I inherited FortiNAC in a broken state. The engineer who set it up was no longer with the company, and from what I gathered, the chaos of that original deployment was a significant reason for their departure. What they left behind was a NAC system that technically functioned but created constant friction: inconsistent enforcement, poor compatibility with Juniper’s commit structure, and a wireless problem nobody could pin down.

That last one took the longest to crack.

For a long time we had intermittent wireless issues across the environment. Devices dropping, connectivity behaving strangely, nothing we could reliably reproduce. Then one day I caught it in the act and pulled a packet capture. The FortiNAC agent on the endpoint was causing the wireless adapter to spam DHCP requests for no apparent reason. The agent was flooding the client’s own connection. It had been doing this, intermittently, for years.

That packet capture was the end of FortiNAC for us.


Why Juniper NAC, and why then

We had already been in conversations with our Juniper account rep about Mist NAC. We were a Juniper shop; the entire access layer was already managed through Juniper Mist switching, so the integration story made sense. The timing aligned. The FortiNAC situation had crossed a line.

What I knew going in: Juniper Mist NAC was still in active development. The GUI wasn’t complete. There were capabilities we needed that weren’t in the product yet. I knew that before we started. The plan from day one was to work directly with Juniper to close the gaps, not to pretend they didn’t exist.

Our account rep arranged an NDA so I could work directly with the Juniper Mist NAC engineering team. Over a few weeks I met with them for about eight hours total. I walked them through what we needed from a production NAC, explained our operational requirements, and worked through the gaps one by one. Some features got added to the product. Others weren’t going to make it into the GUI in time, but the engineers could expose them through the API, which is all I needed.


The PowerShell module

The API documentation at the time was clearly written for internal use. Not hostile, just not built for an outside engineer trying to write production tooling against it. A lot of the work was trial and error: figuring out which endpoints returned what, how responses were structured, what combinations of calls gave me the cleanest data.

The module I built let my team interact with Juniper NAC without touching the GUI. Device labeling was the foundation; tag an endpoint with the right NAC label and policy assignment follows automatically. Client list management let us update and bulk-import device records. Then there was the MAC-to-location lookup, which ended up being the command everyone reached for first. Give it a MAC address, get back the switch port or wireless AP the device was last seen on. Across 300 access layer switches and all our wireless infrastructure. One command.

The bulk operations were what made the migration possible at the speed we needed. FortiNAC had years of records. Migrating them one at a time through a GUI would have taken days. The module let us pull the FortiNAC dataset, reformat it, and push everything into Juniper NAC at once.


The migration

The environment was about 300 access layer switches across all Crane sites. Because we were already managing the access layer through Juniper Mist, the migration had a real advantage: moving to Juniper NAC was mostly a matter of updating switch templates, not rebuilding configurations from scratch.

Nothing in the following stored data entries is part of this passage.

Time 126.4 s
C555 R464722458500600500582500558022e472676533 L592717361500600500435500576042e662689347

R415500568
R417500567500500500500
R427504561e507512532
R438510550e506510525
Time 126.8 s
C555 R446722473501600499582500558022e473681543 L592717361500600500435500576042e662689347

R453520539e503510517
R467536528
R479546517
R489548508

What couldn’t be staged was the 802.1X authentication config on the switches themselves. FortiNAC was on-prem; Juniper NAC is cloud-delivered. A switch config can only point at one RADIUS source at a time. There was no gradual rollout. It was always going to be a hard cutover.

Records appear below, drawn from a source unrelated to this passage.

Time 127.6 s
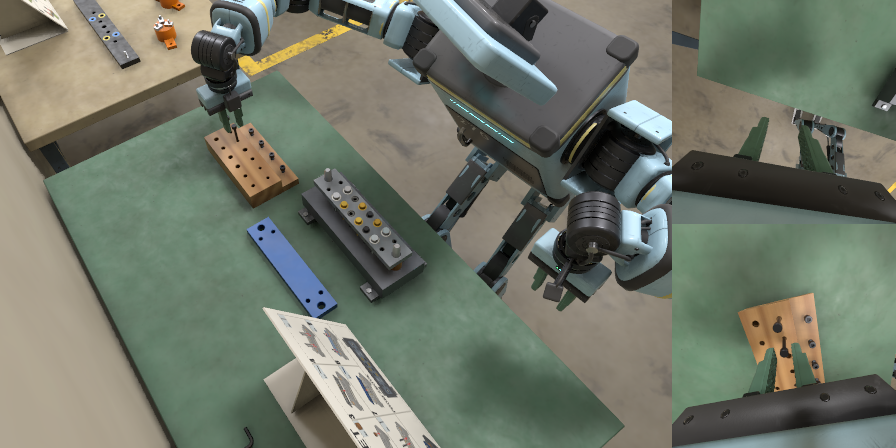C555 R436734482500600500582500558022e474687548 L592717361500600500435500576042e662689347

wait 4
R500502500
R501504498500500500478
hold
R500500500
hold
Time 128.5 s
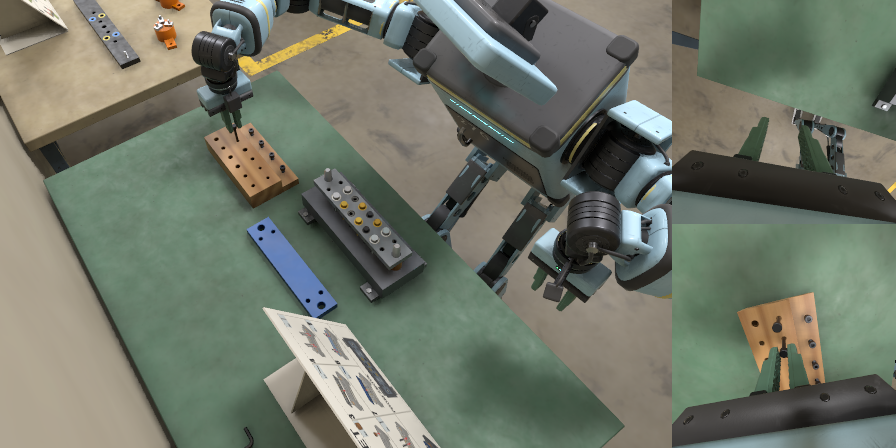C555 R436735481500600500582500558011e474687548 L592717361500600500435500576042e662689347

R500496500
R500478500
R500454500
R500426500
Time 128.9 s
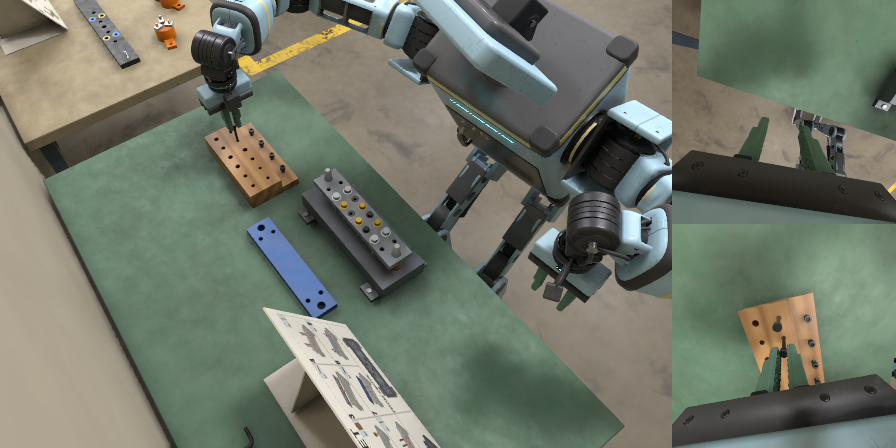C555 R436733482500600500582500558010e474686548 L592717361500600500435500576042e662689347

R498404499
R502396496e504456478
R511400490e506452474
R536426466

So 90% of the work was preparation. We ran both systems side by side for data purposes: importing all records into Juniper NAC, validating labels, testing policy behavior in the lab, confirming every device class we cared about was accounted for. By the time I got final sign-off to go to production, I had about 80% of the migration plan complete and validated. The cutover itself took about a week.

A handful of endpoints came up with incorrect labels and got corrected once we found them. No user impact. No sites that had to go back to FortiNAC.


The CMMC piece

NAC isn’t an optimization for us, it’s a compliance requirement. Crane is a defense contractor operating under CMMC and NIST. The NAC is the physical enforcement layer: only authorized, authenticated devices get onto the network. It was a core part of the controls that put us at a near-perfect score from our CMMC auditors.

That’s part of why the migration had to be as clean as it was. There was no acceptable degraded-state period. Inheriting a broken NAC in that environment and leaving it broken wasn’t something I could sit on.


Where it stands

The Juniper Mist NAC GUI still doesn’t have everything we need. The PowerShell module is still in active daily use by the whole team. I’ve updated it several times since the original build, mostly to track API changes on Juniper’s side, occasionally because someone on the team thought of something useful to add. At this point it’s just how we work with NAC.

If I could change one thing it would be the timing. I wish we had moved off FortiNAC sooner. That product caused real pain for years, and once we were on Juniper NAC the difference was obvious immediately. No agent issues, no compatibility friction with our switching infrastructure, and when something needed fixing I had a direct line to the engineers building the product.

Vendor roadmaps are statements of intent. Whether you can actually get what you need depends on what you can build with what’s available, and whether you can work with the people on the other side.